I didn’t know what it was, but I suddenly wanted him. I ached for his body on mine, in mine. I got up and walked around the table, climbing onto his lap. I straddled him and kissed him, pushing my chest against his. He sighed into my mouth, and with the sound the heat increased. The energy in the room became hot and static, and I felt it like a hand on my skin, pressing in all the right places.

Reid stood up, holding me against his body like I weighed nothing. I wrapped my legs around his waist and he carried me to the bedroom. There was a sense of urgency, something wild driving me on.

And I let it go. I have into it.

I pulled Reid’s shirt of and dug my nails into his shoulders. He moaned and laid me down on the bed, he pulled down my pajama pants, running his hands up my bare legs. I was the one that pulled off my own shirt, and I was naked in front of him.

His eyes were hungry, and he looked at my body like he was physically touching it, drinking me in. I grabbed his buckle and tugged on it, and he did the rest.

When he’d gotten rid of it he crawled onto me. His skin was so hot it almost burned when I touched it, and the intensity of his stare matched the intensity of the power in the room. I gasped under the weight of it. The atmosphere was so thick I struggled to breathe.

Reid’s hands traveled over my body, tracing the rise and fall of it. His hands found my breasts and he kneaded them. His lips were on mine, his tongue in my mouth, and my body melted under his touched. I could feel him pressed against my hip bone, hungry and hard. Lust hung around us, lust and something else, something more powerful.

I grabbed onto his shoulders and pushed him to the side and then down, so that he was lying down. He understood and lay on his back. This wasn’t about him. It was about me. I didn’t know what was happening, but I knew what I had to do. This was me claiming my place.

I threw one leg over him and straddled his body, his hips between mine, his manhood right under me. I leaned forward and kissed him. His hands were on my hips, and his breathing was hard and erratic.

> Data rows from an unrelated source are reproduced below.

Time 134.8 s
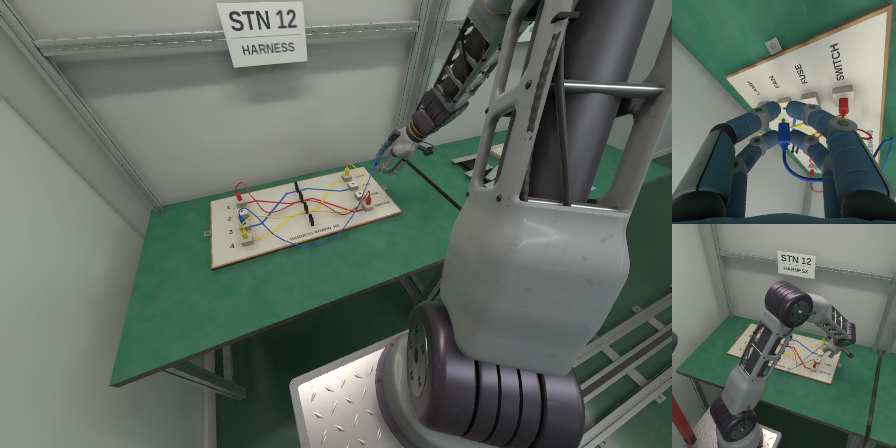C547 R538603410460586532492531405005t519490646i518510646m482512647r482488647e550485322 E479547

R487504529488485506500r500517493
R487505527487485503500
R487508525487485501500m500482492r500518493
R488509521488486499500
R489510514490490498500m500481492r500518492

I kissed him like I was going to devour him. Then I lowered my hips and I found him. He gasped when he was at my entrance, and then I lowered myself down on him. He slipped inside of me and I let out a breath that sounded like a cross between a moan and a sigh as he slid all the way inside of me.

The power surged and rippled around us, swelling like a wave until I felt like I was going to drown, and then it drained a little bit again, letting me up for air. Reid’s skin was boiling hot underneath me and I felt that same searing heat inside of me.

I pushed myself back up, and the friction made me moan. Reid’s face was pure ecstasy. I sank down on him again, and as he looked at me I watched the blue flame bleed into his eyes, eating the green until his human eyes were gone and his wolf eyes were bright and powerful. I saw the beast slide behind him and I knew this wasn’t just sex.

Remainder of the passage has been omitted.